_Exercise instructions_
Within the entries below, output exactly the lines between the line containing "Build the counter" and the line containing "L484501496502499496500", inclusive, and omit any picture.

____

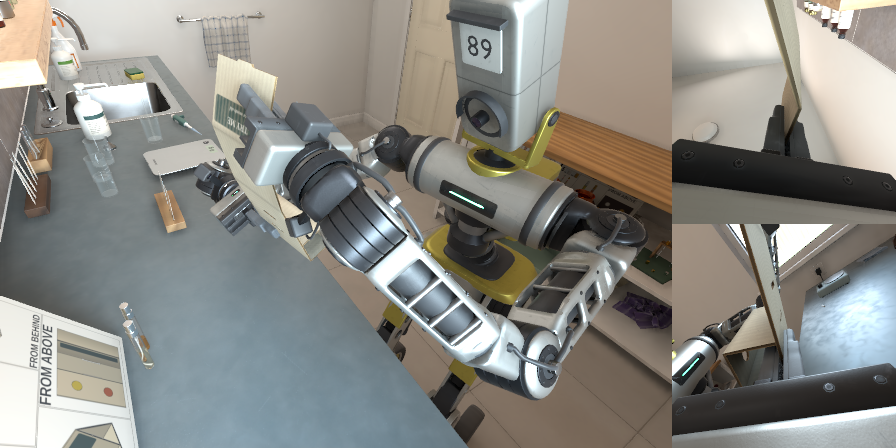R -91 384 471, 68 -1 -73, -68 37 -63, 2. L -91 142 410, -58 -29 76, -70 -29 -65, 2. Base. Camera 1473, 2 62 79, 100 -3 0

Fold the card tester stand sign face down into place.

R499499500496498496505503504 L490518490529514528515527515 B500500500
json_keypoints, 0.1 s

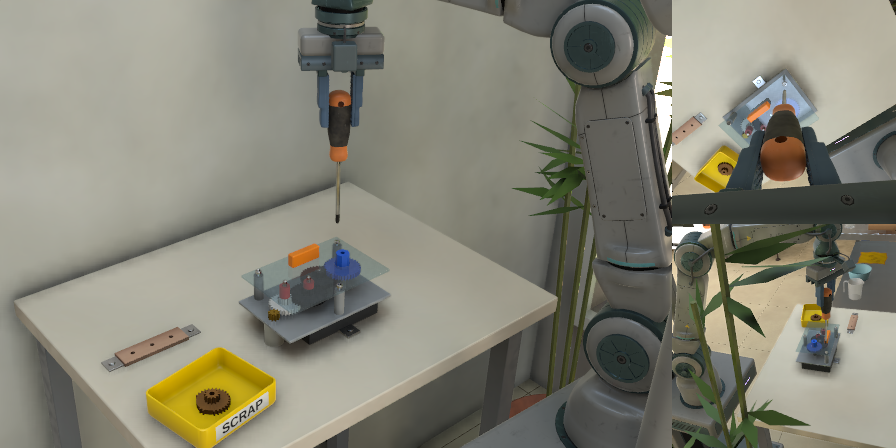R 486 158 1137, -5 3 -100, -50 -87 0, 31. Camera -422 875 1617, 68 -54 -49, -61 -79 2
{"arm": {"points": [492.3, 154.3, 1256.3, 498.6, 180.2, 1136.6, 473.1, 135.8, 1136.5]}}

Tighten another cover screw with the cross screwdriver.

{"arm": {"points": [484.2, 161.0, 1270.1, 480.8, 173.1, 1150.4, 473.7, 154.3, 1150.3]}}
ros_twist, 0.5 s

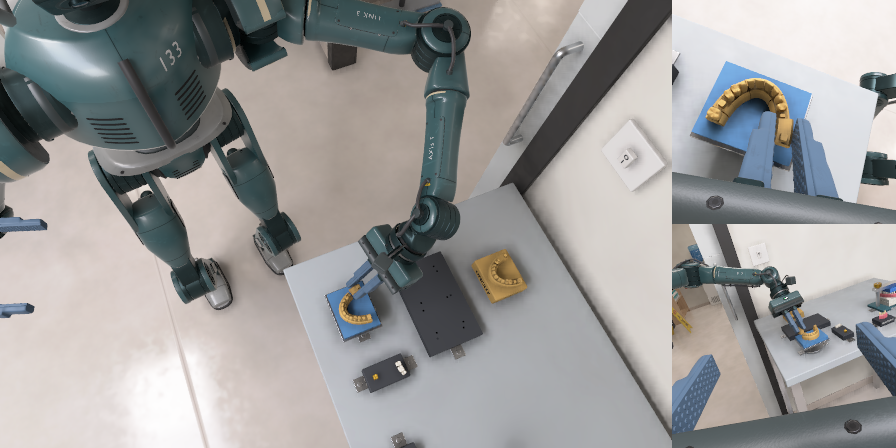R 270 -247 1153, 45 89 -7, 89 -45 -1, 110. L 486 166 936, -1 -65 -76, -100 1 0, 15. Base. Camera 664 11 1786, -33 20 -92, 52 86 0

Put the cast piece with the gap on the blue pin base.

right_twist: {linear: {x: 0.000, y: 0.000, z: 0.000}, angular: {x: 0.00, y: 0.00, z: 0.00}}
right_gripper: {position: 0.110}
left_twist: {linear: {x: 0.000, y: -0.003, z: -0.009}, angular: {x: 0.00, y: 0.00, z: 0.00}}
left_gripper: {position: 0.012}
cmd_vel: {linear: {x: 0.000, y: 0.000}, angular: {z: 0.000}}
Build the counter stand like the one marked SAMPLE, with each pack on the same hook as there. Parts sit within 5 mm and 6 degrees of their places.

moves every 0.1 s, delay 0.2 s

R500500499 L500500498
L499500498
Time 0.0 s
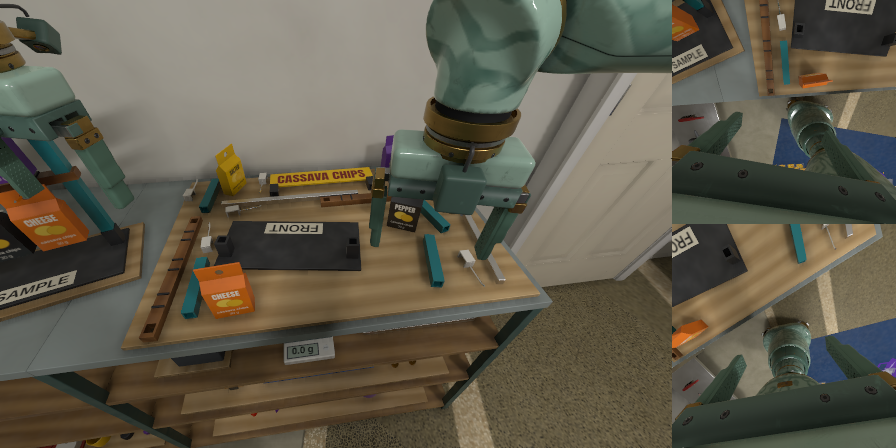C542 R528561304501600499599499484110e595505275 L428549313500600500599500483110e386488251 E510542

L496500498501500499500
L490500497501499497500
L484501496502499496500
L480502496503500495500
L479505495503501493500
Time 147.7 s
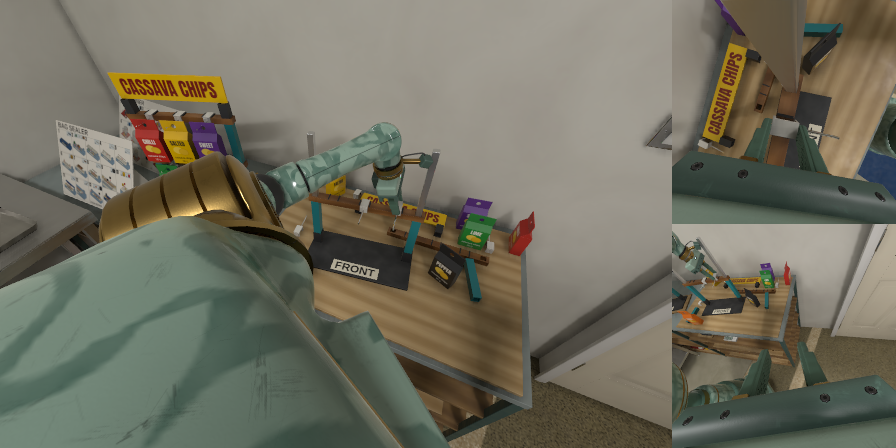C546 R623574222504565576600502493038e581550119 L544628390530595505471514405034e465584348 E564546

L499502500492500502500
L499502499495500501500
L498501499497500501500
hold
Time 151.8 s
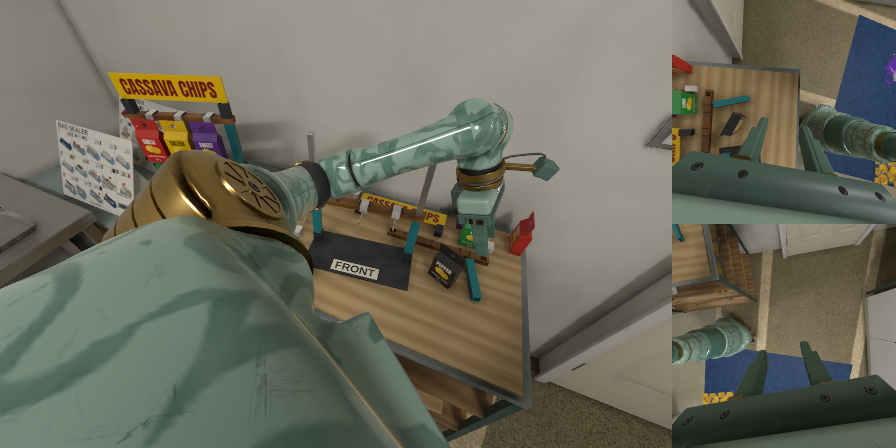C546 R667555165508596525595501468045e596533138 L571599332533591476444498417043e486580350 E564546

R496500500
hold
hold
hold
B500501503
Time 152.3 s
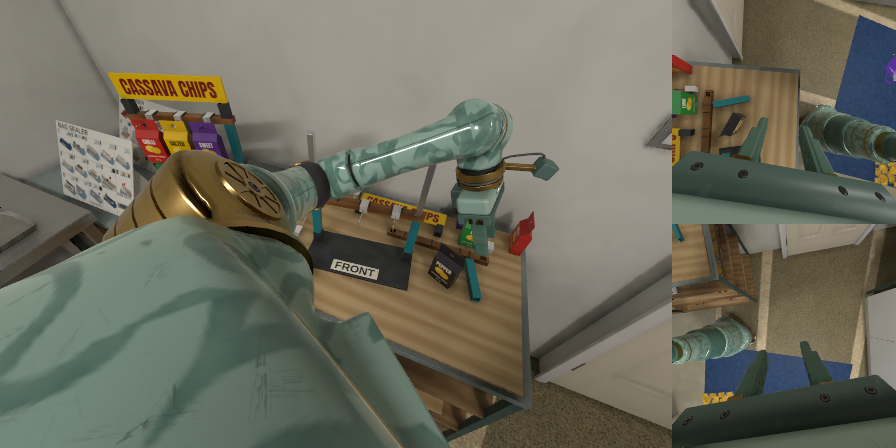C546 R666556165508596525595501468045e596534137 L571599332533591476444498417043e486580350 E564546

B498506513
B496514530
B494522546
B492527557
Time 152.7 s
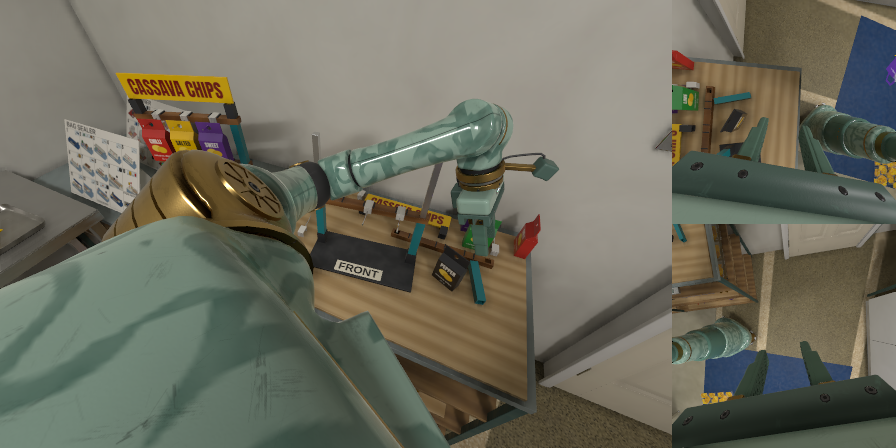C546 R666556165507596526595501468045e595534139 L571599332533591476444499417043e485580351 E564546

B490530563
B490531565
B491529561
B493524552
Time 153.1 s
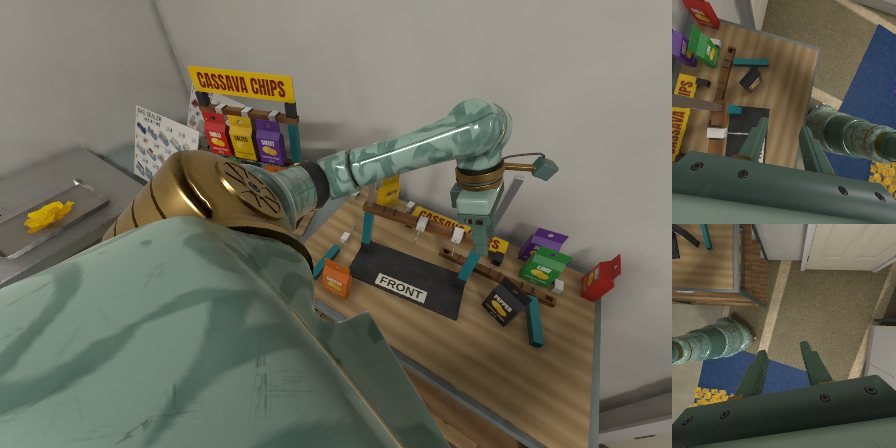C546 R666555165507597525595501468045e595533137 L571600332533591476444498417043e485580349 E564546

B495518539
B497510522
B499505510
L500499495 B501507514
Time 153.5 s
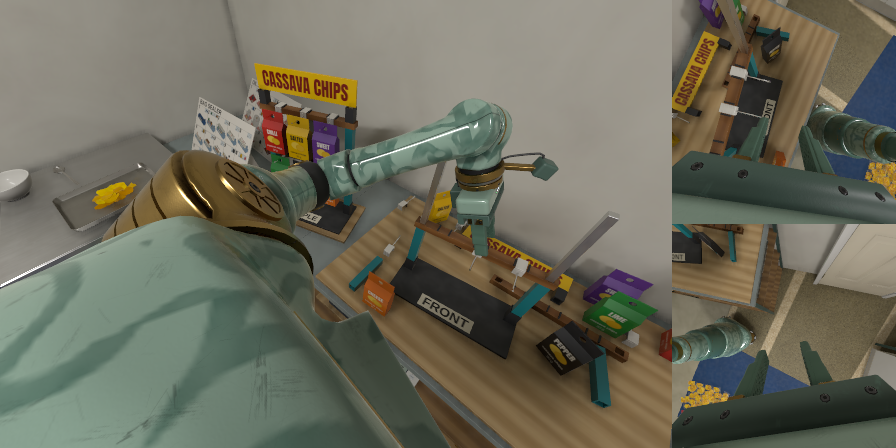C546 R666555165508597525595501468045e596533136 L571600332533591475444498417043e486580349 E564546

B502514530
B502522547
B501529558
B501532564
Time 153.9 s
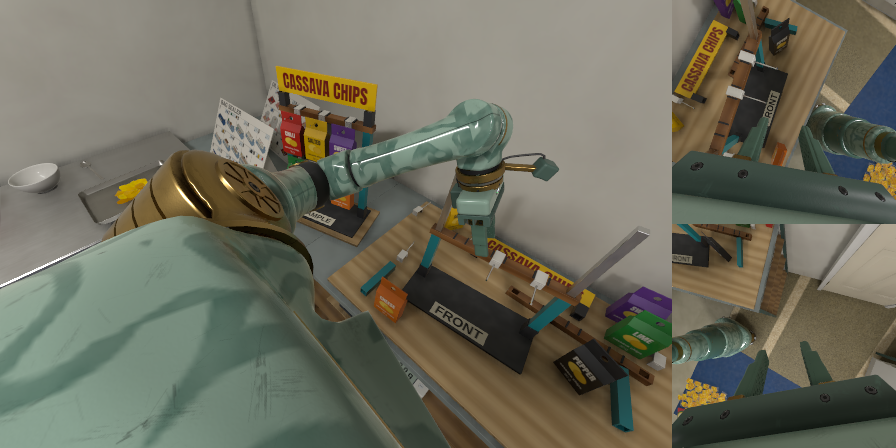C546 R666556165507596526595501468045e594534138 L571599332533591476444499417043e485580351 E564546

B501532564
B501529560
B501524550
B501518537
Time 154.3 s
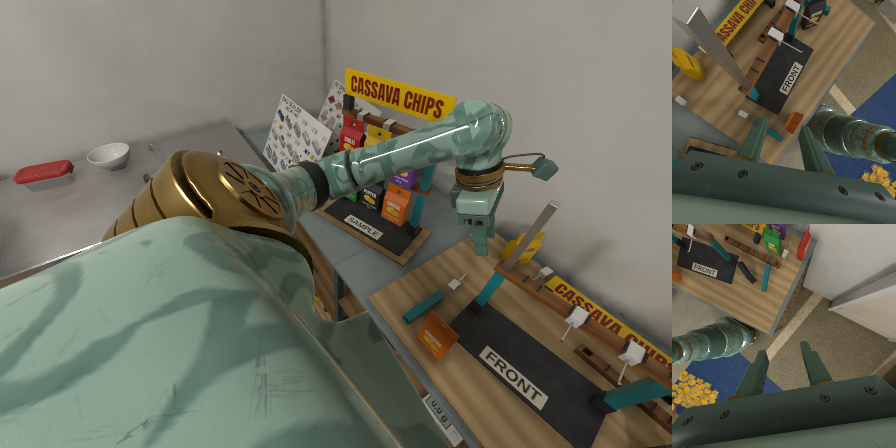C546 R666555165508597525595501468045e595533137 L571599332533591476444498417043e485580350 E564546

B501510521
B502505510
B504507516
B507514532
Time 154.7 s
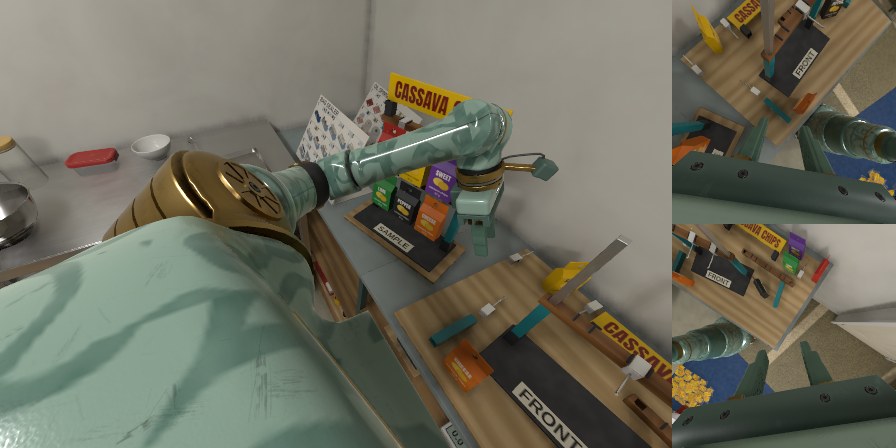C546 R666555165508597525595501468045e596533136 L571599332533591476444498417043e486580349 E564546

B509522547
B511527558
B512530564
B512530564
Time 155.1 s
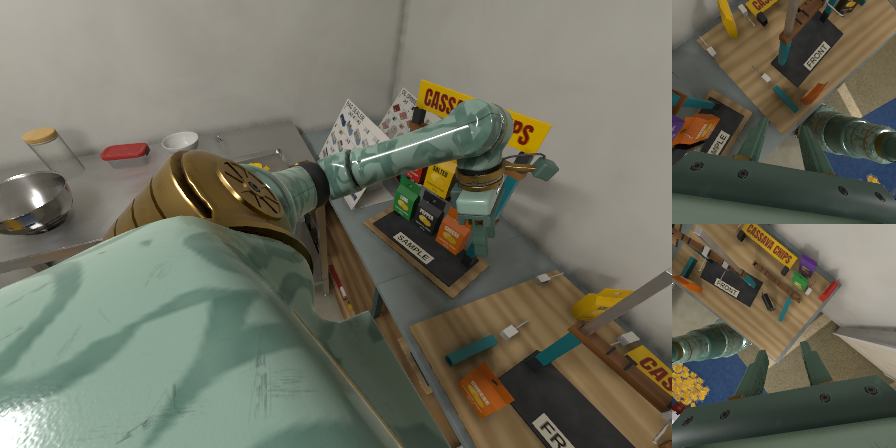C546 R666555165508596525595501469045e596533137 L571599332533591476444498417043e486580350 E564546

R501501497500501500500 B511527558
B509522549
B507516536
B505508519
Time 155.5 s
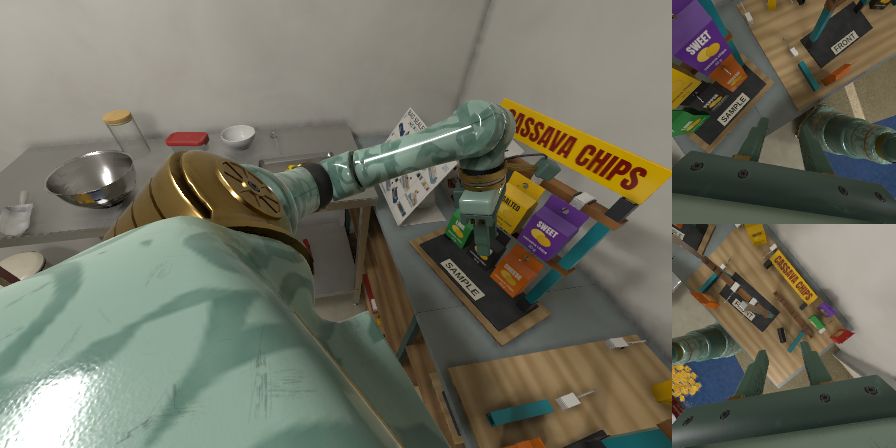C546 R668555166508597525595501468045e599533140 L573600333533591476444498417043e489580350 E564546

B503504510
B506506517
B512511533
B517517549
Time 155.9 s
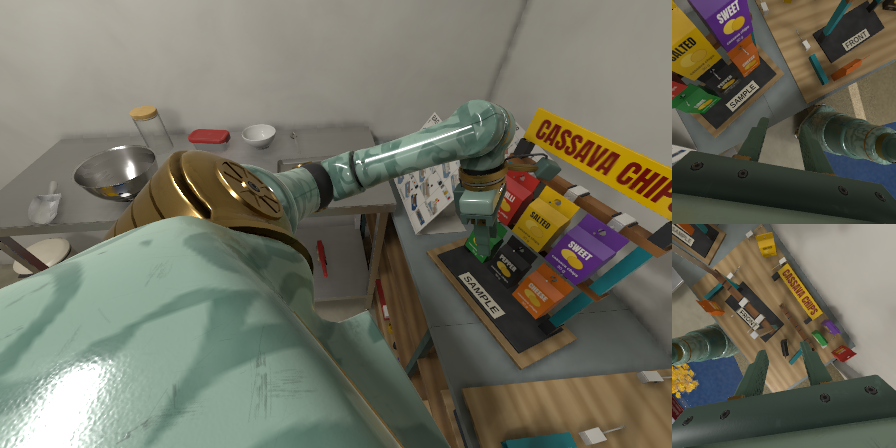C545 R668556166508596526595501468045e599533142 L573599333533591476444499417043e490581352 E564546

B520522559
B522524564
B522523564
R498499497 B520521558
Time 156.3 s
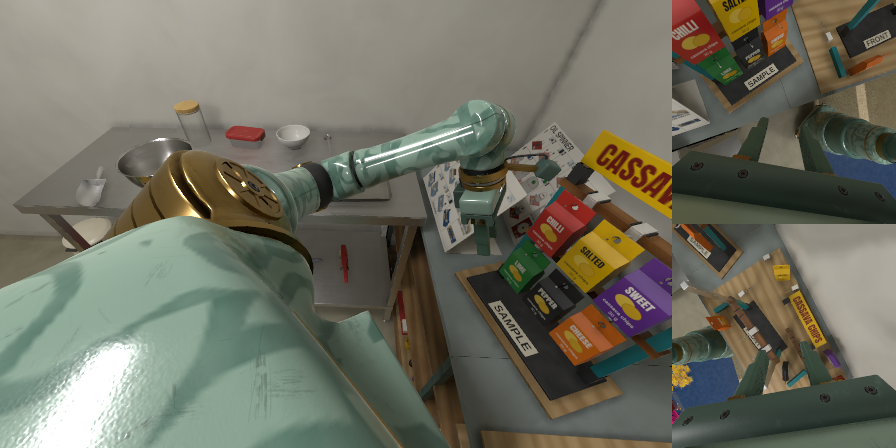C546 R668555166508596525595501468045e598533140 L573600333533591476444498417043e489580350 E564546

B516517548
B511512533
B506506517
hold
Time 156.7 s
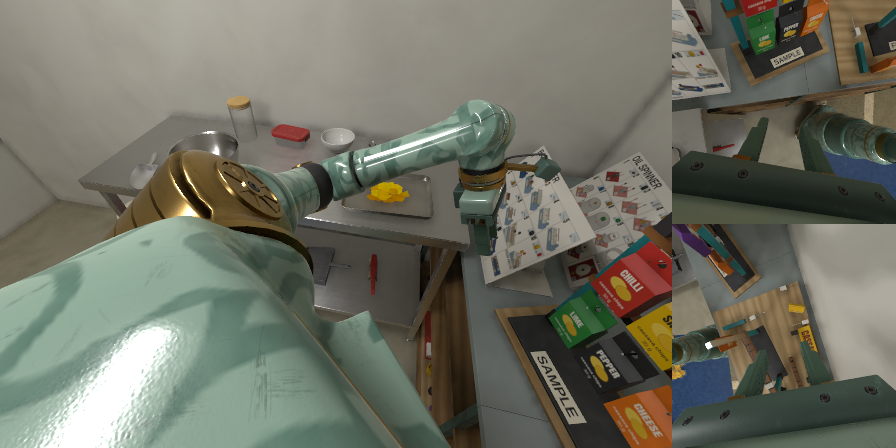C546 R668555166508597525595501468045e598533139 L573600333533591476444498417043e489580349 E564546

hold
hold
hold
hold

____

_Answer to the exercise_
Build the counter stand like the one marked SAMPLE, with each pack on the same hook as there. Parts sit within 5 mm and 6 degrees of their places.

moves every 0.1 s, delay 0.2 s

R500500499 L500500498
L499500498
Time 0.0 s
C542 R528561304501600499599499484110e595505275 L428549313500600500599500483110e386488251 E510542

L496500498501500499500
L490500497501499497500
L484501496502499496500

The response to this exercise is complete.